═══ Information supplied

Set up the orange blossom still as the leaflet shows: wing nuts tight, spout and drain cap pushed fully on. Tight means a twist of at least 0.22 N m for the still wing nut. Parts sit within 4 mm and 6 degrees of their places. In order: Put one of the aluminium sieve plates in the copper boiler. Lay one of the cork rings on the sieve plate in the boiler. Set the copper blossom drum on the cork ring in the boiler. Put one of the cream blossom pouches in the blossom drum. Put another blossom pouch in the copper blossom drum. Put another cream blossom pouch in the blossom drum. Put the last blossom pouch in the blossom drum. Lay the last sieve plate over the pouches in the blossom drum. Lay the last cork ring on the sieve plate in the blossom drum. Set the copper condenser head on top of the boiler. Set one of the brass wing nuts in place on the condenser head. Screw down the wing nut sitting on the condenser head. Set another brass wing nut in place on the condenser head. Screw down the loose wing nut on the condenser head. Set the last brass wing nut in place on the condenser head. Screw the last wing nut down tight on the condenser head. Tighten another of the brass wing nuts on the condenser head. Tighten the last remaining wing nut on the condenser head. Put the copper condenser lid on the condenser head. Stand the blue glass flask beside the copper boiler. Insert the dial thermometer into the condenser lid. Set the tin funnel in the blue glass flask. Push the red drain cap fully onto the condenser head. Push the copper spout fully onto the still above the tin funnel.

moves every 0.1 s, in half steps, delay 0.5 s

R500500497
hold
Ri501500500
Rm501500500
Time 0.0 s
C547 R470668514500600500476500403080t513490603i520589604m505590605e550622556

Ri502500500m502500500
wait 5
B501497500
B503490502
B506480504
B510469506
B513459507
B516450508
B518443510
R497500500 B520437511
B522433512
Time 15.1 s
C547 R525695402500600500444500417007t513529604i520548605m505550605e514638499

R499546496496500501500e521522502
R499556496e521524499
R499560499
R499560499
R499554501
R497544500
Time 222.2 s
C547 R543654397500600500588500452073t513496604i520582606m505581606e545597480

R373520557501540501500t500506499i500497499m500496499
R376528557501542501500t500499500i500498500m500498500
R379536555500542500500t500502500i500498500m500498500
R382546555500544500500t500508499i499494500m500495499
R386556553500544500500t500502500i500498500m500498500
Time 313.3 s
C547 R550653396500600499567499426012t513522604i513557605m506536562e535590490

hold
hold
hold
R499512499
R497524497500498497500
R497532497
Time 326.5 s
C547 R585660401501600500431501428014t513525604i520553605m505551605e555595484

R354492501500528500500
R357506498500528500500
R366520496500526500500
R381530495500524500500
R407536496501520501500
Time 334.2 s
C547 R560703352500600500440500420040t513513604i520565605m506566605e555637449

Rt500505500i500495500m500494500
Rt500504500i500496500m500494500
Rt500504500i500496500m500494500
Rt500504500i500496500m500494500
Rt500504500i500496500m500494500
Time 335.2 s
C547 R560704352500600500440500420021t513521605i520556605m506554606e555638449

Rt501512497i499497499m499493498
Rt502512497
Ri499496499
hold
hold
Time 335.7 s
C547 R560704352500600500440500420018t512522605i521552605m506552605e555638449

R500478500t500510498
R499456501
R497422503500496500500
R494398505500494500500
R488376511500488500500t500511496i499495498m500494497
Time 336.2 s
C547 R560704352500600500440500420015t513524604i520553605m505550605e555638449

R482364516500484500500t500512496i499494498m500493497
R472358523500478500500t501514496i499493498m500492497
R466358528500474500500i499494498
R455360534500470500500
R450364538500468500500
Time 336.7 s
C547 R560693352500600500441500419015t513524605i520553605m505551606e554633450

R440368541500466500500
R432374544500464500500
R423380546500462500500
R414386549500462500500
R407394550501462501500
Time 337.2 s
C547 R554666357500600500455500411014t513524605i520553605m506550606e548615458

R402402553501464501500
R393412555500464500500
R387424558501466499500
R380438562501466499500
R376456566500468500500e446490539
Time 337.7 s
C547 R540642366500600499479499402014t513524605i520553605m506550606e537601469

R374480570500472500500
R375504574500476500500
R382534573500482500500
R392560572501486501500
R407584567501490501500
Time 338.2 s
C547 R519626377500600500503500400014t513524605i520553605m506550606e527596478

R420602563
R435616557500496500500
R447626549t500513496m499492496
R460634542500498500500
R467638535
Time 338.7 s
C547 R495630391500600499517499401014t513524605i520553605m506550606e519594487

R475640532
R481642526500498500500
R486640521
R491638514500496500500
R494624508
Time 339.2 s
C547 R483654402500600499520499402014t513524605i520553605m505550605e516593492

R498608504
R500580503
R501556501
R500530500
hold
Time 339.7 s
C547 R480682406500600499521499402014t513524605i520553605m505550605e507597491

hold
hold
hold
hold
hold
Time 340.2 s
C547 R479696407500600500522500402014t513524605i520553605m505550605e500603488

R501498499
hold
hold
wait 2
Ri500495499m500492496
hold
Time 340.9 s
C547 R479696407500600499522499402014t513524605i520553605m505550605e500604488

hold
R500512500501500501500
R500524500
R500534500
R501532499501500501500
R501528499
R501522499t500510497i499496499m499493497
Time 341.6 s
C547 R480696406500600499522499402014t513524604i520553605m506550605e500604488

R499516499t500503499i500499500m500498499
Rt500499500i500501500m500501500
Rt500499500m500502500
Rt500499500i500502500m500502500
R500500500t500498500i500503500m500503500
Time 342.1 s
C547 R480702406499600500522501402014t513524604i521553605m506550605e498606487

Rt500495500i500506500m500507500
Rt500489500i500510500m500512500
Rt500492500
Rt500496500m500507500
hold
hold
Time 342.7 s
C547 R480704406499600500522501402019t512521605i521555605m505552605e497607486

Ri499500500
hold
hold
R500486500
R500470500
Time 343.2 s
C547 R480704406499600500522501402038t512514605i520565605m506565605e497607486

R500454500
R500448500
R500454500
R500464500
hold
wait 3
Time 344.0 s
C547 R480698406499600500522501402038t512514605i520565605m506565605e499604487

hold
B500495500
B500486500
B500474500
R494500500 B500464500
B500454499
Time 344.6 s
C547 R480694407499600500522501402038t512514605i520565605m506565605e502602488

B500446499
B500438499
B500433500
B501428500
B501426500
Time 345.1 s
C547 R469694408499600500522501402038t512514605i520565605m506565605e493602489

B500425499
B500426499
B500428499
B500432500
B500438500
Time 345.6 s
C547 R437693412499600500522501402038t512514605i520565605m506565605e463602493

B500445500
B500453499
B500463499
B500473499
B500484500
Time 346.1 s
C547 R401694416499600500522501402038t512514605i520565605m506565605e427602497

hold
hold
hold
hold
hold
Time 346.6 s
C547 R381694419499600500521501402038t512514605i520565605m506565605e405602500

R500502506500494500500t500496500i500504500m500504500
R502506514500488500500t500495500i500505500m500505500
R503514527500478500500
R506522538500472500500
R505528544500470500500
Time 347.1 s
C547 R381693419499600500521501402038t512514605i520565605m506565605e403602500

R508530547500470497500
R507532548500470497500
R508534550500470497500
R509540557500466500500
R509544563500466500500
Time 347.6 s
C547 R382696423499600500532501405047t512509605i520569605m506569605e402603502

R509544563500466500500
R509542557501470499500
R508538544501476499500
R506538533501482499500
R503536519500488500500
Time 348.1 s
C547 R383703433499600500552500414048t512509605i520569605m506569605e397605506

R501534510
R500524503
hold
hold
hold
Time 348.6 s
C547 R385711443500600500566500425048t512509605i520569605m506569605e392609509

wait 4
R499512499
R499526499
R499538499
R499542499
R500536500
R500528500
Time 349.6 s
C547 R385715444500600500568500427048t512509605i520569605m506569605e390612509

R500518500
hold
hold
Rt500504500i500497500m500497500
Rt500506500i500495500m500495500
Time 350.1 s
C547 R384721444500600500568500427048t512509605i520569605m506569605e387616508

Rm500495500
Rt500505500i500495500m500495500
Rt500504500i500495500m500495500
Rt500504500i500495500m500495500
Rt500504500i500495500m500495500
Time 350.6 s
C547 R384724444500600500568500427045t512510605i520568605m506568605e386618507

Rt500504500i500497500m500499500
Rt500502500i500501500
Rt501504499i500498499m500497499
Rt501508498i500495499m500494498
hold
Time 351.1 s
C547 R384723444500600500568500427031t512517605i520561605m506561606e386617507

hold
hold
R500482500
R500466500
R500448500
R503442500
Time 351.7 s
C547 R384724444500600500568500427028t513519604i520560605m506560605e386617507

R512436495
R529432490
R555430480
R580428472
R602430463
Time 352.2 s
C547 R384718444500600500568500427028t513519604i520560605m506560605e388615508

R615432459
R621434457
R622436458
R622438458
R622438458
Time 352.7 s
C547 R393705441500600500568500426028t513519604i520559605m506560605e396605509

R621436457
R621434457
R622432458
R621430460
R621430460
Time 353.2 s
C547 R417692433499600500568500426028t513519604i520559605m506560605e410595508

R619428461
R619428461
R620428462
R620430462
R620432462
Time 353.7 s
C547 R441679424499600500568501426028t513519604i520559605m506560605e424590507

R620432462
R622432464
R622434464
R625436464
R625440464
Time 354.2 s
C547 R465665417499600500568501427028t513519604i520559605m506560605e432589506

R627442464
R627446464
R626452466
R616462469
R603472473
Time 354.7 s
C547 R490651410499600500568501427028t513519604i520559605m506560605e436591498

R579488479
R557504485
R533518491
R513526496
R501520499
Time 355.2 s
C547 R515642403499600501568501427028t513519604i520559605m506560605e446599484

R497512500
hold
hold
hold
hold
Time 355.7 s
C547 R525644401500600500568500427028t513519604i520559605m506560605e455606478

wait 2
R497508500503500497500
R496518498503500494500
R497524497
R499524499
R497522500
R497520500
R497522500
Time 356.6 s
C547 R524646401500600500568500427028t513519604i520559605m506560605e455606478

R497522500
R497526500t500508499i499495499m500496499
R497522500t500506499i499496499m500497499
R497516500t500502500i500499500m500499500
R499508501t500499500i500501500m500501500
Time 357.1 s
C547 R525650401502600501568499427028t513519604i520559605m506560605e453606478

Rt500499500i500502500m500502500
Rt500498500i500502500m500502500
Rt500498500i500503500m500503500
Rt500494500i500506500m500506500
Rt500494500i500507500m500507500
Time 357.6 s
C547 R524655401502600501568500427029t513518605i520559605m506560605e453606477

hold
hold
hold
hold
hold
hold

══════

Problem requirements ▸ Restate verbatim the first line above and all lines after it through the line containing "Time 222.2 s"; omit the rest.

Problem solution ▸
Set up the orange blossom still as the leaflet shows: wing nuts tight, spout and drain cap pushed fully on. Tight means a twist of at least 0.22 N m for the still wing nut. Parts sit within 4 mm and 6 degrees of their places. In order: Put one of the aluminium sieve plates in the copper boiler. Lay one of the cork rings on the sieve plate in the boiler. Set the copper blossom drum on the cork ring in the boiler. Put one of the cream blossom pouches in the blossom drum. Put another blossom pouch in the copper blossom drum. Put another cream blossom pouch in the blossom drum. Put the last blossom pouch in the blossom drum. Lay the last sieve plate over the pouches in the blossom drum. Lay the last cork ring on the sieve plate in the blossom drum. Set the copper condenser head on top of the boiler. Set one of the brass wing nuts in place on the condenser head. Screw down the wing nut sitting on the condenser head. Set another brass wing nut in place on the condenser head. Screw down the loose wing nut on the condenser head. Set the last brass wing nut in place on the condenser head. Screw the last wing nut down tight on the condenser head. Tighten another of the brass wing nuts on the condenser head. Tighten the last remaining wing nut on the condenser head. Put the copper condenser lid on the condenser head. Stand the blue glass flask beside the copper boiler. Insert the dial thermometer into the condenser lid. Set the tin funnel in the blue glass flask. Push the red drain cap fully onto the condenser head. Push the copper spout fully onto the still above the tin funnel.

moves every 0.1 s, in half steps, delay 0.5 s

R500500497
hold
Ri501500500
Rm501500500
Time 0.0 s
C547 R470668514500600500476500403080t513490603i520589604m505590605e550622556

Ri502500500m502500500
wait 5
B501497500
B503490502
B506480504
B510469506
B513459507
B516450508
B518443510
R497500500 B520437511
B522433512
Time 15.1 s
C547 R525695402500600500444500417007t513529604i520548605m505550605e514638499

R499546496496500501500e521522502
R499556496e521524499
R499560499
R499560499
R499554501
R497544500
Time 222.2 s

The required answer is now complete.